Eilentscheidungen zugunsten von Krankenhäusern

So lässt sich die Zuweisung an ein konkurrierendes Krankenhaus nicht auf eine Bündelung von Fallzahlen mehrerer Krankenhäuser desselben Trägers stützen, die diese Fallzahlen in der Vergangenheit unabhängig voneinander erbracht haben. So geht das VG Münster (Beschluss v. 27. März 2025, Az. 9 L 141/25, LG 14.3 Revision Hüftendoprothese und LG 14.4 Revision Knieendoprothese) davon aus, dass Fallzahlen als Kriterium für Routine und Behandlungsqualität prinzipiell sachgerecht sind, dieser Rückschluss jedoch aus einer solchen Fallzahlbündelung nicht gezogen werden kann. Ob das Land NRW gegen die Entscheidung sofortige Beschwerde eingelegt hat, ist diesseitig nicht bekannt.

Das VG Düsseldorf (Beschluss v. 26. März 2025, Az. 21 L 852/25, LG 21.3 Senologie) hält es für rechtswidrig, wenn das Land NRW auf der ersten Stufe die Erfüllung der Mindestvoraussetzung und die Leistungsfähigkeit des antragstellenden Krankenhauses offenlässt. Zudem dürfe kein Mindestkriterium aufgestellt werden, das auf eine bereits erfolgte Planzuweisung abstelle, die gerade erst erstrebt werde. Konkret ging es um das Erfordernis der Zertifizierung als Brustzentrum durch die Ärztekammer Westfalen-Lippe, das als zertifizierungsinternes Kriterium die Zuweisung der LG verlangt. Die Rechtmäßigkeit der Auswahlentscheidung auf Grundlage der Fallzahlen bezweifelte das VG Düsseldorf insoweit, weil auch hier eine Fallzahlzurechnung eines Mitbewerbers aufgrund einer Kooperation erfolgt war. Ob das Land NRW gegen die Entscheidung sofortige Beschwerde eingelegt hat, ist diesseitig ebenfalls nicht bekannt.
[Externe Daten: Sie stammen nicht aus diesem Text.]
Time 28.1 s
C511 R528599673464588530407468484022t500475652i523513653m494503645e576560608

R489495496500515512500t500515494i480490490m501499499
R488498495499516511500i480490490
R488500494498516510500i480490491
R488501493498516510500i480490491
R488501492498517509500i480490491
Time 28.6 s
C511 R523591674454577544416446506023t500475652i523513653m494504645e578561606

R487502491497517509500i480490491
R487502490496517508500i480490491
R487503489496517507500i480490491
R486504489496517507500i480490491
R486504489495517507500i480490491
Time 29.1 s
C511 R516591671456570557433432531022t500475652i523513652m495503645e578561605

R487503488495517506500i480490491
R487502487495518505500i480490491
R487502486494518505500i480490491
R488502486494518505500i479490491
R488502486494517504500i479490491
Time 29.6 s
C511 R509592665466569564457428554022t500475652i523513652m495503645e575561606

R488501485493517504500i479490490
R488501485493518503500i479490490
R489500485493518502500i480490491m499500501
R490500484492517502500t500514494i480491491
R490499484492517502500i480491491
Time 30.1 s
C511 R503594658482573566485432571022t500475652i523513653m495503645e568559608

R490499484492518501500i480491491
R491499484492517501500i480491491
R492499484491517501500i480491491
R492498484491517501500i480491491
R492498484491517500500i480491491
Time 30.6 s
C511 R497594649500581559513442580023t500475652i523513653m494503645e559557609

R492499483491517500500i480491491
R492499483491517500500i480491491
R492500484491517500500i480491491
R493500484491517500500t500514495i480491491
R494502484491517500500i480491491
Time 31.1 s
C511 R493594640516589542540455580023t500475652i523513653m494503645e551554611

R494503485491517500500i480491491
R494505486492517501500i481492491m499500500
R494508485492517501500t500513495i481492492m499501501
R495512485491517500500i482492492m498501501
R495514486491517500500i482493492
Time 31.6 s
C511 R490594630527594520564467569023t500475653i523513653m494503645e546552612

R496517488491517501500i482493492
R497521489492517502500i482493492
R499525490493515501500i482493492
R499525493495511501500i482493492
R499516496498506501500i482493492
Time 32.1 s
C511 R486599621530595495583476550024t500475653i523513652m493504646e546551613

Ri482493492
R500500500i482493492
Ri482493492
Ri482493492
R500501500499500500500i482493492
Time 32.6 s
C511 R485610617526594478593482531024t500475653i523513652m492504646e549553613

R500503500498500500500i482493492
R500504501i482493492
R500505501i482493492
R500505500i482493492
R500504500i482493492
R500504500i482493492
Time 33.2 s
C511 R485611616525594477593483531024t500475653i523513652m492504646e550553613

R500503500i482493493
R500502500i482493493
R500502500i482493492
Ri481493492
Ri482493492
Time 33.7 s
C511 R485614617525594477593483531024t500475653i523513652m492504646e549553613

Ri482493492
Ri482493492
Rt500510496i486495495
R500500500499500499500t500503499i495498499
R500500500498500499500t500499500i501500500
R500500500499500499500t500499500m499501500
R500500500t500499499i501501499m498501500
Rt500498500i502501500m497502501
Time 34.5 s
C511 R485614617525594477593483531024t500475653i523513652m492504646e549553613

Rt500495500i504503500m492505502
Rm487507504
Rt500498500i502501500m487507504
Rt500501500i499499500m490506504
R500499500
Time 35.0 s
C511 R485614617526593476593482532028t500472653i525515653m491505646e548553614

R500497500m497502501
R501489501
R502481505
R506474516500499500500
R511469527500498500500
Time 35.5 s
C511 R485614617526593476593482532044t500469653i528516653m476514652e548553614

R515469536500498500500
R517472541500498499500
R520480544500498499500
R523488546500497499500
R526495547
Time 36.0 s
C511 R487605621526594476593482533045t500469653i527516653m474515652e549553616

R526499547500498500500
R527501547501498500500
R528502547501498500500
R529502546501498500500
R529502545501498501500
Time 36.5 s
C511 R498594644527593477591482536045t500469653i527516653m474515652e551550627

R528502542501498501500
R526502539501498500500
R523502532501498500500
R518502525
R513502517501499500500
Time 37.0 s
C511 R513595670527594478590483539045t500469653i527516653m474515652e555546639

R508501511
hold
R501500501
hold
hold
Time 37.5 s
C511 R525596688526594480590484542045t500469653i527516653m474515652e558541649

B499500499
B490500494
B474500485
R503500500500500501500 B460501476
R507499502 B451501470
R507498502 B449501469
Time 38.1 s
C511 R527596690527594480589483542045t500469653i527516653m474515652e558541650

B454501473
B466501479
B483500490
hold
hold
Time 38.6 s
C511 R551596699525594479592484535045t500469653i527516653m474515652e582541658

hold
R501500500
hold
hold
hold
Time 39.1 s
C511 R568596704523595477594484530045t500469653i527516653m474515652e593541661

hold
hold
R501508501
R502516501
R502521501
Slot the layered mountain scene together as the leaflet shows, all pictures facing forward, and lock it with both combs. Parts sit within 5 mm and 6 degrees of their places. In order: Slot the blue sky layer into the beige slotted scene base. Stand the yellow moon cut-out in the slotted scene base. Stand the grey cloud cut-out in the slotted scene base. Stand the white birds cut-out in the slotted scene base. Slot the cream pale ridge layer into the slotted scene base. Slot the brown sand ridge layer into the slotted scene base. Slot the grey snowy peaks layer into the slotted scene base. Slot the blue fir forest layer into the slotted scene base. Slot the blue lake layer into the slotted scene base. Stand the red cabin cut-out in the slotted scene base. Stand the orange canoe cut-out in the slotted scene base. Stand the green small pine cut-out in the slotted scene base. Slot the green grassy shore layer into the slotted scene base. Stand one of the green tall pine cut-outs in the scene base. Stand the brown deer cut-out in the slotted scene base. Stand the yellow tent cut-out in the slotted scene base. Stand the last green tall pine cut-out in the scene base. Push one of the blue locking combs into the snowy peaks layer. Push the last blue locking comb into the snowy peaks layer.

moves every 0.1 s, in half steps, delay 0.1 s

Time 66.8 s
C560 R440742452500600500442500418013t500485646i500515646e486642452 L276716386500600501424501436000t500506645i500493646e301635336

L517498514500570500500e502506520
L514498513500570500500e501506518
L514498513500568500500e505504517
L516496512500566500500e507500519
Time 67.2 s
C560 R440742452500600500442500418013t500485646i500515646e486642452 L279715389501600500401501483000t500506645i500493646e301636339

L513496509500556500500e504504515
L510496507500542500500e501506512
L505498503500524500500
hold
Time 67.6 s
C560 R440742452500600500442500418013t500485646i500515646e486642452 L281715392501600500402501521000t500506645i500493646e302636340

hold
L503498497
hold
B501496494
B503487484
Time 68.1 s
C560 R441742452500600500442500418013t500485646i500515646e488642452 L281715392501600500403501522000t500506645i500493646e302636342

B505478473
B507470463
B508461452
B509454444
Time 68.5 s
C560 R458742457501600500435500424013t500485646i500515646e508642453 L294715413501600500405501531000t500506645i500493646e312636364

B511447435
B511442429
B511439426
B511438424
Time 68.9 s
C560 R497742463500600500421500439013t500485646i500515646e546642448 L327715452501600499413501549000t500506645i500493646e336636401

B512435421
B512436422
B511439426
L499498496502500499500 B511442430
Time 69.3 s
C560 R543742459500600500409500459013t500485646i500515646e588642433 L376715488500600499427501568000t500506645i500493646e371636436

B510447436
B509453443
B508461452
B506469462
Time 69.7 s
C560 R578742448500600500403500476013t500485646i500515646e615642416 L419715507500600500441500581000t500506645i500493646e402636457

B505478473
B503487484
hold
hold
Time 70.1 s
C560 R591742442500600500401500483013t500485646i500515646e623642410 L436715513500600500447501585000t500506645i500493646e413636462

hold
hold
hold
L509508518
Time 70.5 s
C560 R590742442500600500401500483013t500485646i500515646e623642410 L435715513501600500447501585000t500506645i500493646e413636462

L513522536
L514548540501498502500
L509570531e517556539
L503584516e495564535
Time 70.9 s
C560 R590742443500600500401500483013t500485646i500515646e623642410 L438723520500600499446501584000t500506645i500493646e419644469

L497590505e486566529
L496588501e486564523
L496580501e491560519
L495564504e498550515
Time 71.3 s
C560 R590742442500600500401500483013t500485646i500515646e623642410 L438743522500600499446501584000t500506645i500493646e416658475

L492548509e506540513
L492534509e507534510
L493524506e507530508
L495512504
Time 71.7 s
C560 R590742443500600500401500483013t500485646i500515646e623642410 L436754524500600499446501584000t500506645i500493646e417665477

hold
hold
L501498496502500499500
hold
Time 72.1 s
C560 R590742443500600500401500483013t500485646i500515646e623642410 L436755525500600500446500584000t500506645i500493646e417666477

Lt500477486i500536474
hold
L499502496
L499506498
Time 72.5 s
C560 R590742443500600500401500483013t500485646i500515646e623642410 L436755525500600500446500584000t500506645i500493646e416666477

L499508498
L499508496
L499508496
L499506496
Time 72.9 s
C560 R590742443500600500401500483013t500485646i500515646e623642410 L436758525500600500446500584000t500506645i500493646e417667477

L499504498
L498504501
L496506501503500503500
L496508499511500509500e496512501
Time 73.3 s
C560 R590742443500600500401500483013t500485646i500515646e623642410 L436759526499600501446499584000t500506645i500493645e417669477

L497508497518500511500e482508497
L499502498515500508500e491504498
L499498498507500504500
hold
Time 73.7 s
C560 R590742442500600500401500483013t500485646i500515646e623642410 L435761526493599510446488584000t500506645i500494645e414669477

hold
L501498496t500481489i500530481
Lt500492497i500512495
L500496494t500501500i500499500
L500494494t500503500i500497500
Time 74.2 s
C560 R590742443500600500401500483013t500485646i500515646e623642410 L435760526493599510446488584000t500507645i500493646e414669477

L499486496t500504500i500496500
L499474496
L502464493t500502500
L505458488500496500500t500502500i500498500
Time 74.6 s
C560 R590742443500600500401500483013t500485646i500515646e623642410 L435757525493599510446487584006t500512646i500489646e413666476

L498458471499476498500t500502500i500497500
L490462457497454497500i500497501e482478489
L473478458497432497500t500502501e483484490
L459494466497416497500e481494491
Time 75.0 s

Das VG Gelsenkirchen (Beschluss v. 14. März 2025, Az. 18 L 374/25, LG. 16.4 Pankreaseingriffe) beanstandete an der Auswahlentscheidung des Landes NRW, dass sie die genannte LG, die auf Regierungsbezirksebene beplant wird, lokal zu stark in einer Stadt gebündelt habe. Regionale Mehrfachvorhaltungen in unmittelbarer räumlicher Nähe müssten nach dem KHP NRW 2022 vermieden werden. Dieser Grundsatz gilt und darf nicht mit dem Verweis auf die Planungsebene unberücksichtigt bleiben. Das Land NRW hat sofortige Beschwerde eingelegt (OVG NRW, Az. 13 B 288/25).

In einem weiteren Beschluss hat das VG Gelsenkirchen (13. März 2025, Az. 18 L 257/25, LG 7.2 Leukämie u. Lymphome, LG 16.4 Pankreaseingriffe) erneut das Argument der regionalen Verteilung stark gemacht. Zusätzlich hält es eine Konzentration der Zuweisung von LG auf wenige Krankenhäuser mit Fallzahlen, die deutlich über der beantragten Fallzahl liegt, für rechtswidrig. Dies gilt jedenfalls dann, wenn zugleich die Möglichkeit besteht, weitere leistungsfähige und -bereite Krankenhäuser auszuwählen. Auch diese Fragen werden endgültig durch das OVG NRW entschieden werden, weil das Land NRW sofortige Beschwerde eingelegt hat (OVG NRW, Az.13 B 404/25). 

 

Fazit

Die Rechtslage bleibt dynamisch, denn erst das OVG NRW wird im Zuge der Beschwerdeverfahren die Antworten auf die streitigen Rechtsfragen rund um die neue Krankenhausplanung in NRW entscheiden. Wir werden dazu weiter informieren.